Отец Петр был в кепке, в бушлате. Ватные его брюки заправлены в кирзовые старенькие сапоги. Волосы были острижены коротко - для лица духовного звания гораздо короче, чем волосы стиляг пятидесятых годов. Отец Петр расстегнул бушлат и телогрейку - стала видна голубая косоворотка и большой наперсный крест. Это был не простой крест, а распятие - только самодельное, выточенное умелой рукой, но без необходимых инструментов.

Отец Петр исповедал тетю Полю и ушел. Он долго стоял на шоссе, поднимая руки, когда приближались грузовики. Две машины прошли не останавливаясь. Тогда отец Петр вынул из-за пазухи готовую, свернутую папиросу, поднял ее над головой, и первая же машина затормозила, шофер гостеприимно открыл дверцу кабины.

Тетя Поля умерла, и похоронили ее на больничном кладбище. Это было большое кладбище под горой (вместо "умереть" больные говорили "попасть под сопку") с братскими могилами "А", "Б", "В" и "Г", несколькими хордообразными линиями могил-одиночек. Ни начальника, ни его супруги, ни отца Петра не было на похоронах тети Поли. Обряд похорон был обычным: нарядчик навязал на левую голень тети Поли деревянную бирку с номером. Это был номер личного дела. По инструкции номер должен быть написан простым черным карандашом, а отнюдь не химическим, как и на лесных топографических реперах-затесах.

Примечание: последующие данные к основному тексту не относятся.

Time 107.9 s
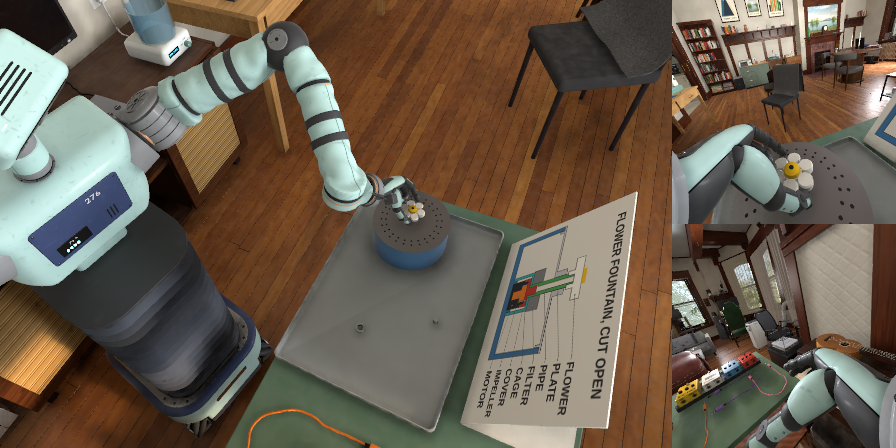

Привычные могильщики-санитары закидали камнями сухонькое тело тети Поли. Нарядчик укрепил в камнях палочку - опять с тем же номером личного дела.

Прошло несколько дней, и в больницу явился отец Петр. Он уже побывал на кладбище и сейчас гремел в конторе:

Крест надо поставить. Крест.

Еще чего, - ответил нарядчик.

Ругались они долго. Наконец отец Петр объявил:

Даю вам неделю срока. Если за эту неделю крест не будет поставлен, буду жаловаться на вас начальнику управления. Тот не поможет - буду писать начальнику Дальстроя. Тот откажет - буду жаловаться на него в Совнарком. Совнарком откажет - в Синод напишу, - орал отец Петр.

Нарядчик был старым арестантом и хорошо знал "страну чудес": он знал, что там могут случаться самые неожиданные вещи. И, подумав, он решил доложить обо всей истории главному врачу.

Главный врач, когда-то бывший не то министром, не то заместителем министра, посоветовал не спорить и поставить крест на могиле тети Поли.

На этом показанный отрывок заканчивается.